The only way I could think to do this is to have the content property a vector of objects (or some other universal base class - I can derive any custom classes from it for polymorphism's sake too) and then cast it back into whatever type is necessary depending on the type of child object that is being used. I soon discovered that I couldn't find any mention of std::object (or similar) anywhere.
This example should demonstrate what I'm trying to do:
class File {
protected:
std::vector<std::object> _content;
public:
//Contructors/methods/etc.
std::string getItemAt(size_t index) {
return static_cast<std::string>(this->_content[index]);
}
void setItemAt(size_t index, std::string value) {
this->_content[index] = static_cast<std::object>(value);
}
};
class JSONFile: File {
public:
//Constructors/methods/etc.
SomeObject getItemAt(size_t index) {
return static_cast<SomeObject>(this->_content[index]);
}
void setItemAt(size_t index, SomeObject value) {
this->_content[index] = static_cast<std::object>(value);
}
};
Note that this example assumes that std::object exists, and that SomeObject would be whatever is used to handle the JSON (again, for example - this could be anything) data. SomeObject would obviously derive from std::object.
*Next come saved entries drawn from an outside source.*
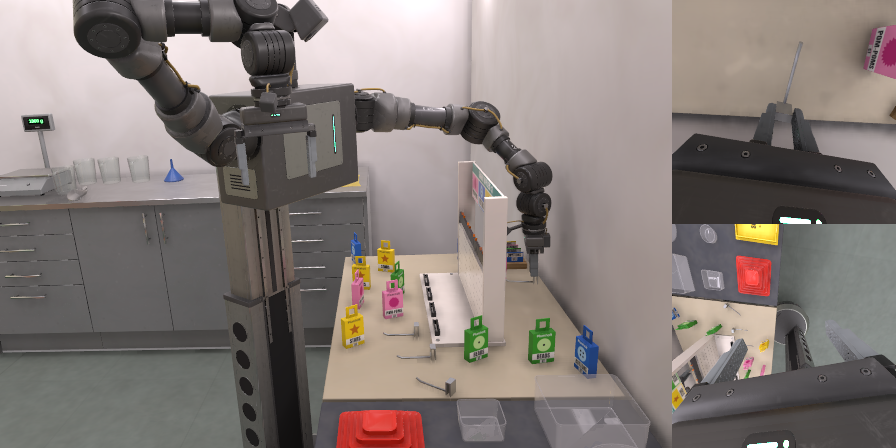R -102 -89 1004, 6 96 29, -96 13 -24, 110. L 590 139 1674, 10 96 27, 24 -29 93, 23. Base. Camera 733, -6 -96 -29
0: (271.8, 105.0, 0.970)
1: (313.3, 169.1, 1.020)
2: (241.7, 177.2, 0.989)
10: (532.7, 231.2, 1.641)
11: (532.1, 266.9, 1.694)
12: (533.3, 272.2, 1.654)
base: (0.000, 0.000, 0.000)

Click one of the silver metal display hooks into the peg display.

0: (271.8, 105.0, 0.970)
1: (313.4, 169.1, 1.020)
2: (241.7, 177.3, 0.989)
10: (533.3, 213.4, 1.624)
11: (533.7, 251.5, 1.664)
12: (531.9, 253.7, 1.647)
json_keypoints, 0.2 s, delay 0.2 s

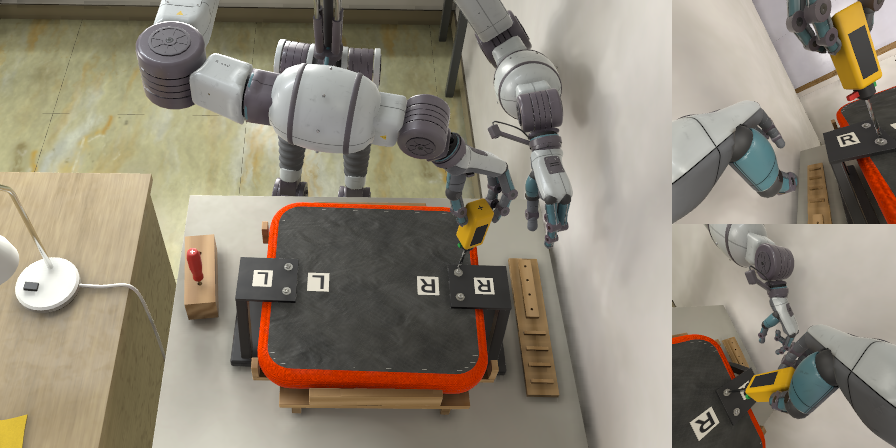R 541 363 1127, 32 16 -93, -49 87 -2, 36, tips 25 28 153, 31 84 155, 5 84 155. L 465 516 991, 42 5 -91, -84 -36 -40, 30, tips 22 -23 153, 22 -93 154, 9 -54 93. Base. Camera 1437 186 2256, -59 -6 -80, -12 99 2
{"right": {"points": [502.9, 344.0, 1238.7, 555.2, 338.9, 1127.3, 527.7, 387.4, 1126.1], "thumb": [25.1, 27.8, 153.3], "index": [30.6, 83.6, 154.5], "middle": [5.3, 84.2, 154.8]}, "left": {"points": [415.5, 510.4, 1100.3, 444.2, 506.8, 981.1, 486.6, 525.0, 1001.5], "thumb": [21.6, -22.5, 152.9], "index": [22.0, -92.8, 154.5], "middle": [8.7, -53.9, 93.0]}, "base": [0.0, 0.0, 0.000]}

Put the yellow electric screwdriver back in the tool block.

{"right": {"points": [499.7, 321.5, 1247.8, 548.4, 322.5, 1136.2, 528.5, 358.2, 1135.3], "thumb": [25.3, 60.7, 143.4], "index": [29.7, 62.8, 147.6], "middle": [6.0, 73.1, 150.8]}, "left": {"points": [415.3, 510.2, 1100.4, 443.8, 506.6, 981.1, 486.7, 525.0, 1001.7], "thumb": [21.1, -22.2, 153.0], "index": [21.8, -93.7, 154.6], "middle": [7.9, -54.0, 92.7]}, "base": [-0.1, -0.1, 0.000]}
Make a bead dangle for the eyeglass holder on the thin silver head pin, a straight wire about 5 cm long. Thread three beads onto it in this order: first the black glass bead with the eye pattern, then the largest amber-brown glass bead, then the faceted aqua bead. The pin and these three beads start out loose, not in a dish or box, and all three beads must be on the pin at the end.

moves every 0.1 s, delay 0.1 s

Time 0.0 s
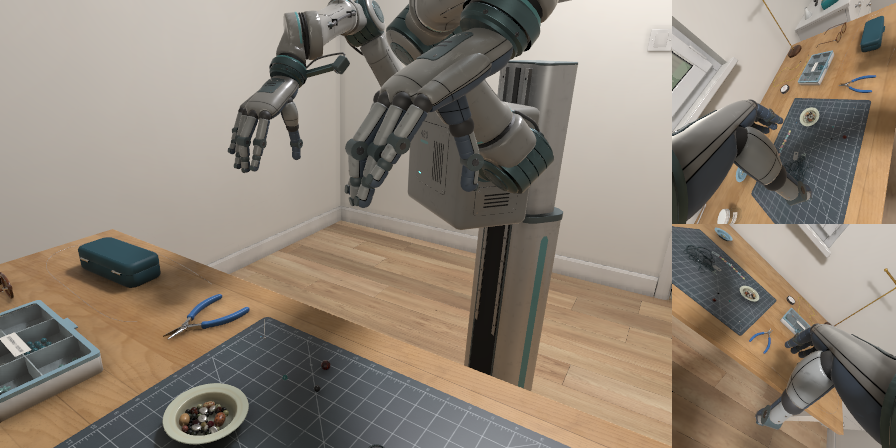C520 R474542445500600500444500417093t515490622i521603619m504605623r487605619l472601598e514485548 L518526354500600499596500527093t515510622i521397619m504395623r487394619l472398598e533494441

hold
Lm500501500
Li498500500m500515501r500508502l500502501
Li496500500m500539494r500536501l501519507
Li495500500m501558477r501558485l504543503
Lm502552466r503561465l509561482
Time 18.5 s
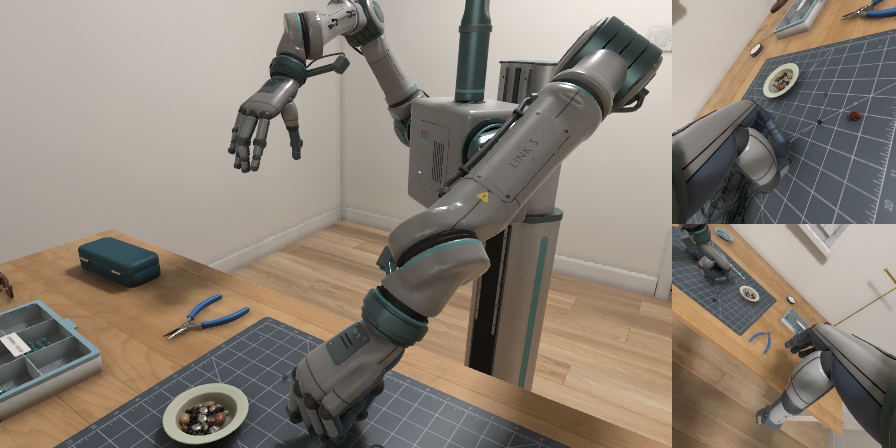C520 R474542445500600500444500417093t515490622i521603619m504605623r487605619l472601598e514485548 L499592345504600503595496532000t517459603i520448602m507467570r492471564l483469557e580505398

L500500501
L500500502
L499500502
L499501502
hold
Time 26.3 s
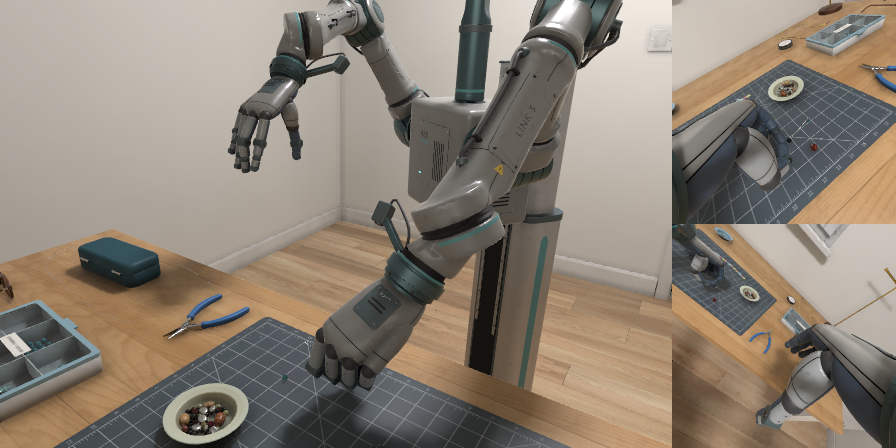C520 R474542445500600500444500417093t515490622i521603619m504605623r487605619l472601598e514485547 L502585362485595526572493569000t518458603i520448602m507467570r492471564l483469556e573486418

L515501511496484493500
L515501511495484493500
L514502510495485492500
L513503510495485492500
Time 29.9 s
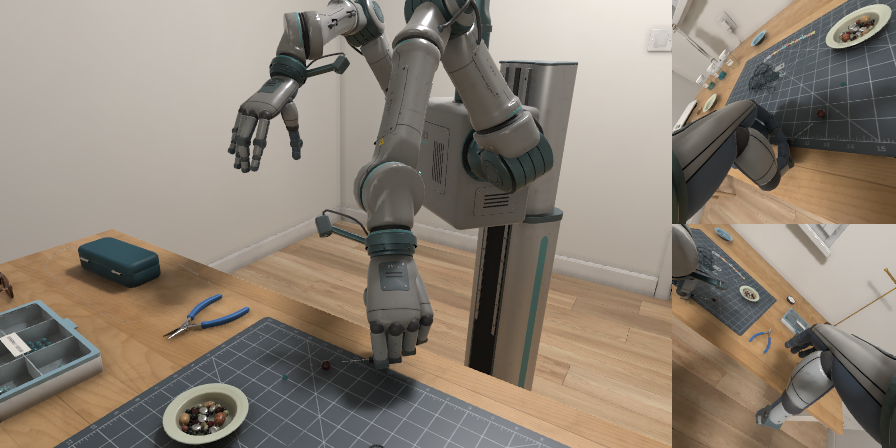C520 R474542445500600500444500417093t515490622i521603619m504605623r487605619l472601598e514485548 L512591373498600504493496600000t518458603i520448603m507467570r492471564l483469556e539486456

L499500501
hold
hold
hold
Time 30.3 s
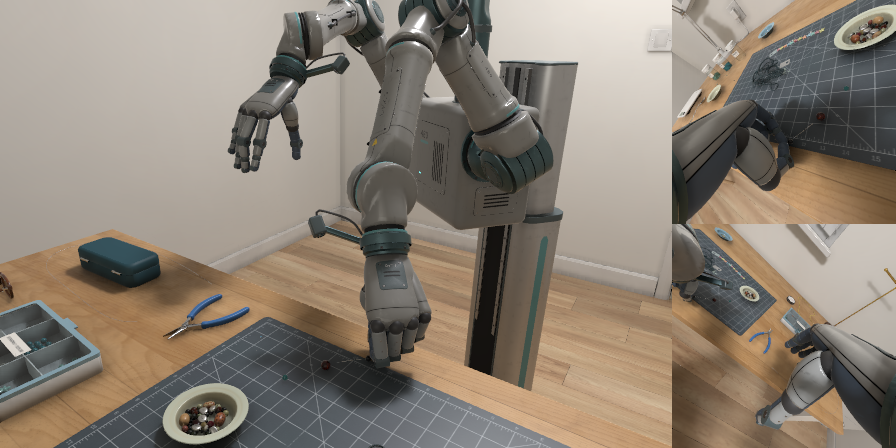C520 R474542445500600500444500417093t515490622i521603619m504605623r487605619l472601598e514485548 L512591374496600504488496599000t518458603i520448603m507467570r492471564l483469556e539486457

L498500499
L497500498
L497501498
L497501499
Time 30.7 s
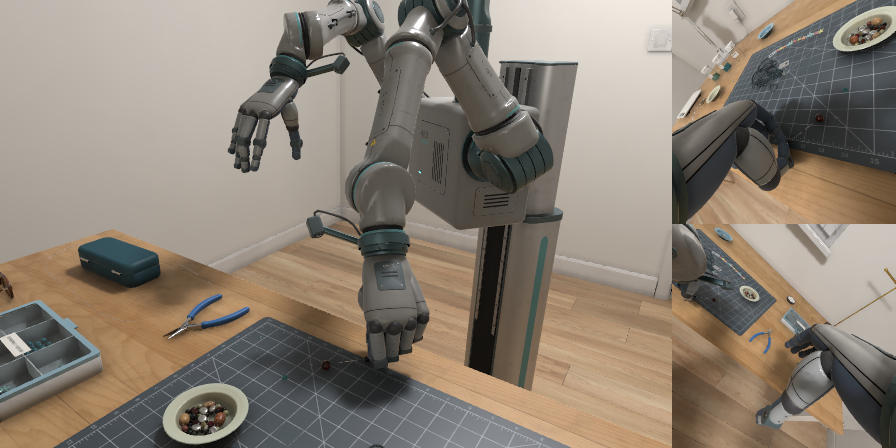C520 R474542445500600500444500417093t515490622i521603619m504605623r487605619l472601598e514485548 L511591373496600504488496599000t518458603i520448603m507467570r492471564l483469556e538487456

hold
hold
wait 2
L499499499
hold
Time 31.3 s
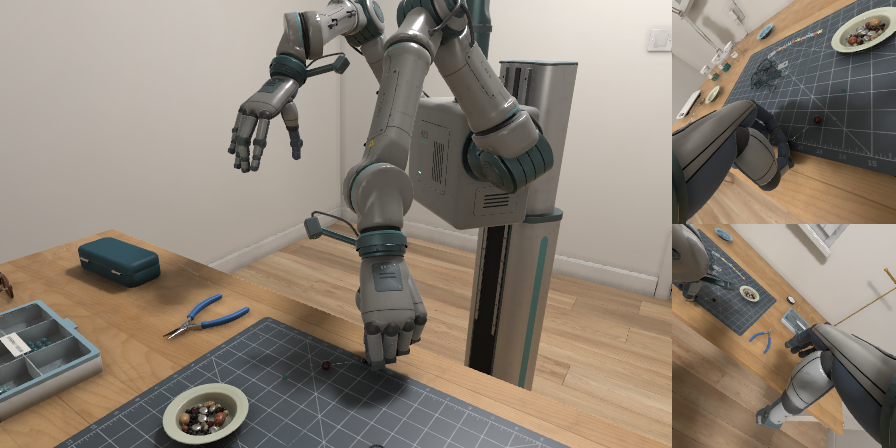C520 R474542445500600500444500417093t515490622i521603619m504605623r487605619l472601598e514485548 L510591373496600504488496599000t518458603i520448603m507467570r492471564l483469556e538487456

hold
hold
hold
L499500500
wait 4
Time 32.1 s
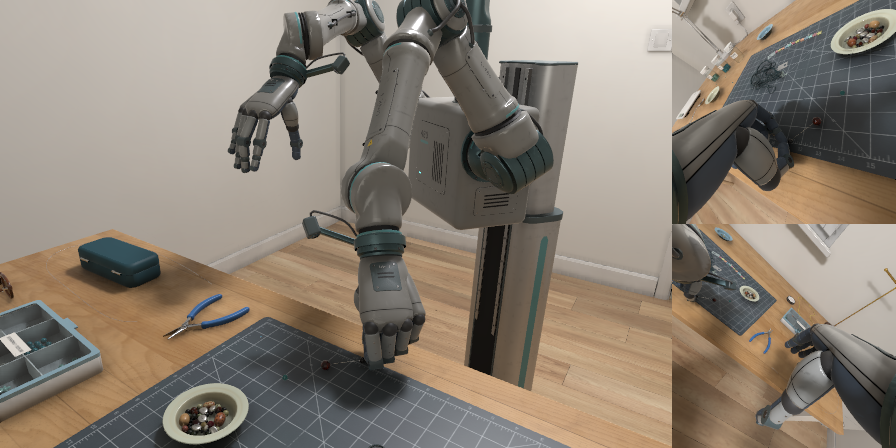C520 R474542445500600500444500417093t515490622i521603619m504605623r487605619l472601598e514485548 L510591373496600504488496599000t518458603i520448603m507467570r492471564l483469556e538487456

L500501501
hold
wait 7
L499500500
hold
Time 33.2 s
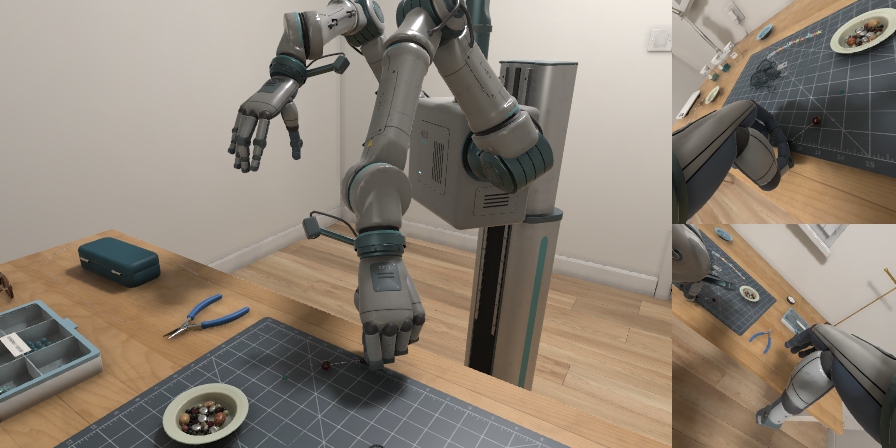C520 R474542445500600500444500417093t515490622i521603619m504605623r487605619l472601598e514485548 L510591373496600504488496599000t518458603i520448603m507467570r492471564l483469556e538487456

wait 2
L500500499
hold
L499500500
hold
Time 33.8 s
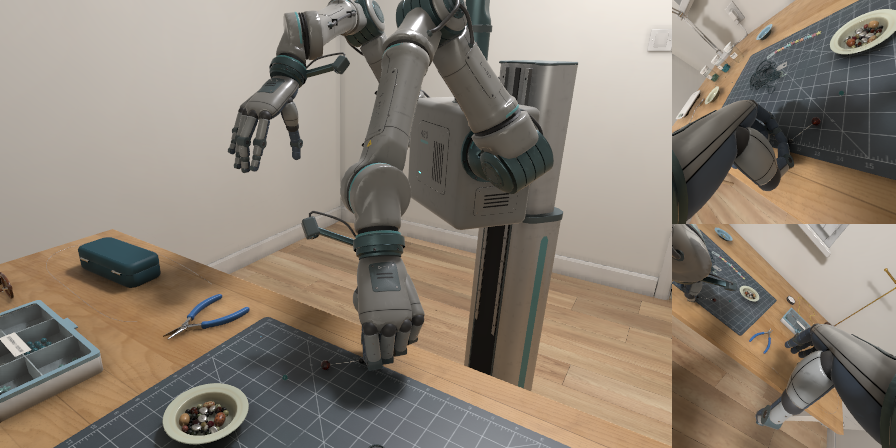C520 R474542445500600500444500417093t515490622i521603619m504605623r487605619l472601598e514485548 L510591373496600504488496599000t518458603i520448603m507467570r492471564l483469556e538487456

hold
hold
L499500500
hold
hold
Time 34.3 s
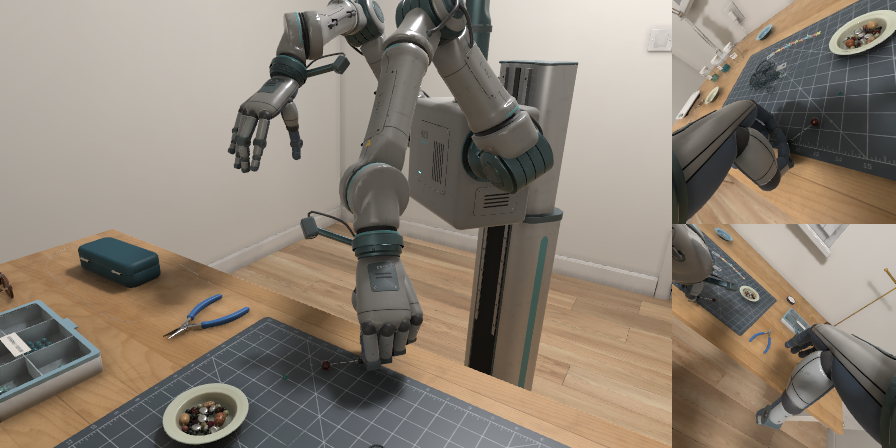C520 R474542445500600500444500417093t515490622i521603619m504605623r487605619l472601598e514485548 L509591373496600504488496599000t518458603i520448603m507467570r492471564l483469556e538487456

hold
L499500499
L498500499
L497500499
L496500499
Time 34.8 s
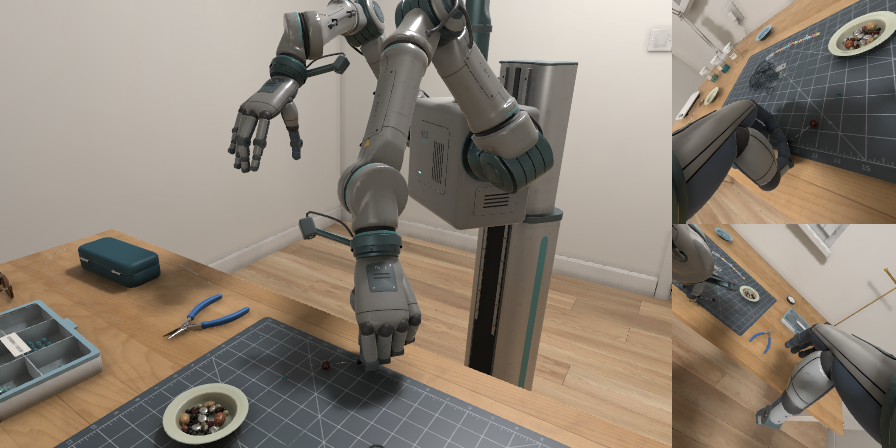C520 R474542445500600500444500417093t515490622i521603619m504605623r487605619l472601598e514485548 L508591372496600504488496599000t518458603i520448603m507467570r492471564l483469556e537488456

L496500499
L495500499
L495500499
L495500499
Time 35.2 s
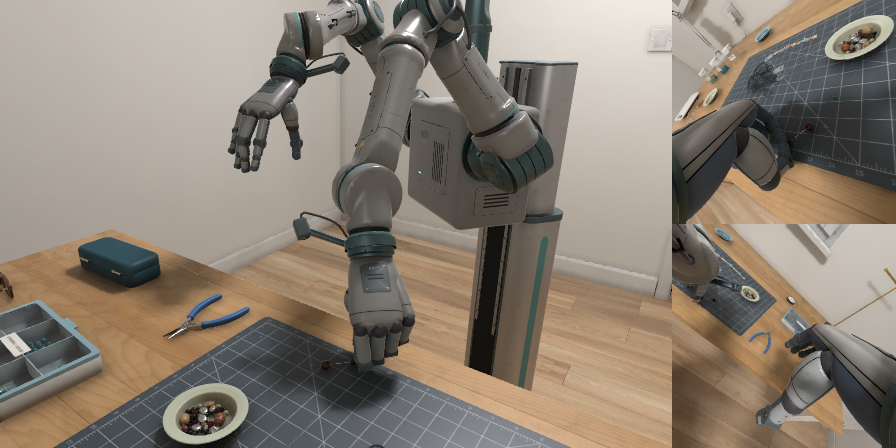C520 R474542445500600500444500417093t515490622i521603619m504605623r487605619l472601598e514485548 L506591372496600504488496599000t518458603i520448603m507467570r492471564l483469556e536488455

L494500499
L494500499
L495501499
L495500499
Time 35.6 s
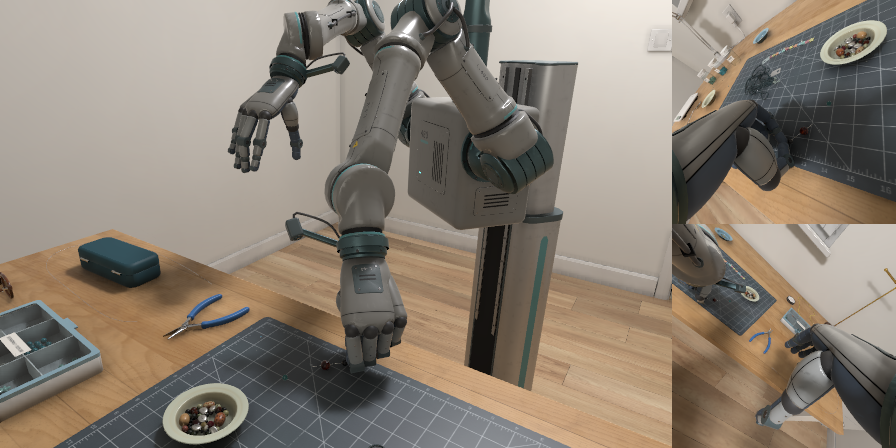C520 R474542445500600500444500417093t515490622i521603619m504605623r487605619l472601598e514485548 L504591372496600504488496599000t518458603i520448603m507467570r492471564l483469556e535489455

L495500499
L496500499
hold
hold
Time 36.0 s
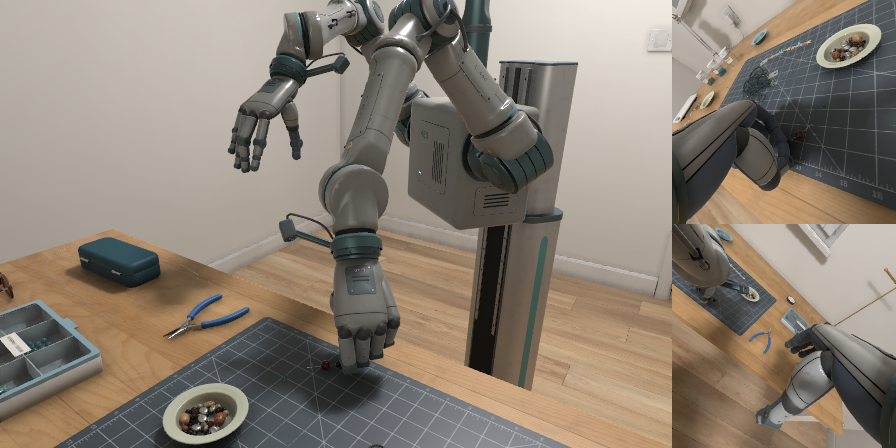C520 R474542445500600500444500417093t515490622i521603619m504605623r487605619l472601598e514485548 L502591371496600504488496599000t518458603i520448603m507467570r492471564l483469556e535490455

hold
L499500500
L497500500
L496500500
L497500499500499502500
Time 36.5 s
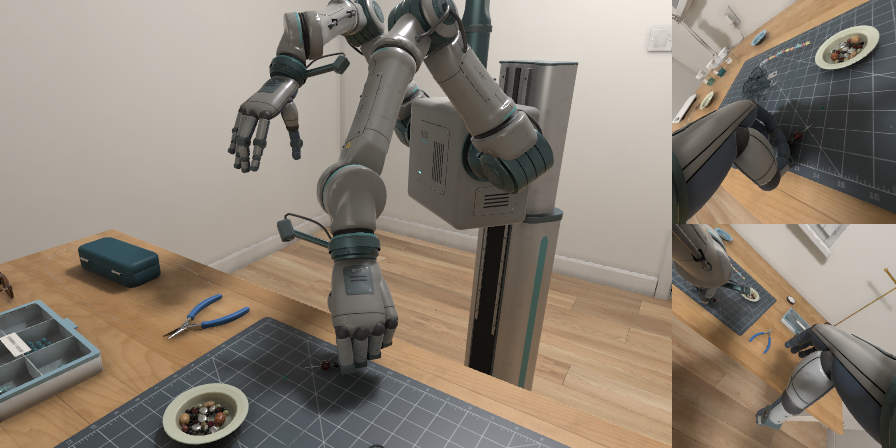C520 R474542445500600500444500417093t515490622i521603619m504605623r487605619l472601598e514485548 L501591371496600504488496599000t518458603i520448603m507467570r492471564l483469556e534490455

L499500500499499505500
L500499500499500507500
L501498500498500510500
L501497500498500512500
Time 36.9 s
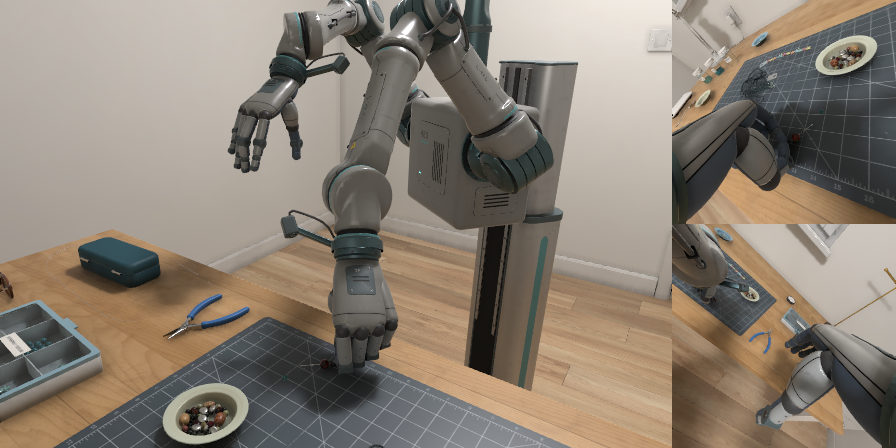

Any suggestions would be greatly appreciated, or if I'm going completely the wrong way about this, any feedback as to how I could do it so that the std::object thing isn't necessary would be greatly appreciated :)
No.
Because C++ is all about "you only pay for what you use".
What would the interface of std::object look like? If there were any member functions, those would have to be virtual to be of any use, resulting in a runtime cost because of dynamic dispatch.
If the hypothetical std::object was an empty class, what could you do with a std::object reference? Not much, since it wouldn't have any member functions to call. Why make everything derive from a single base when they have nothing in common.
If you really need a base for all of your classes, you can always write one. But note that doing so might not be a good design decision.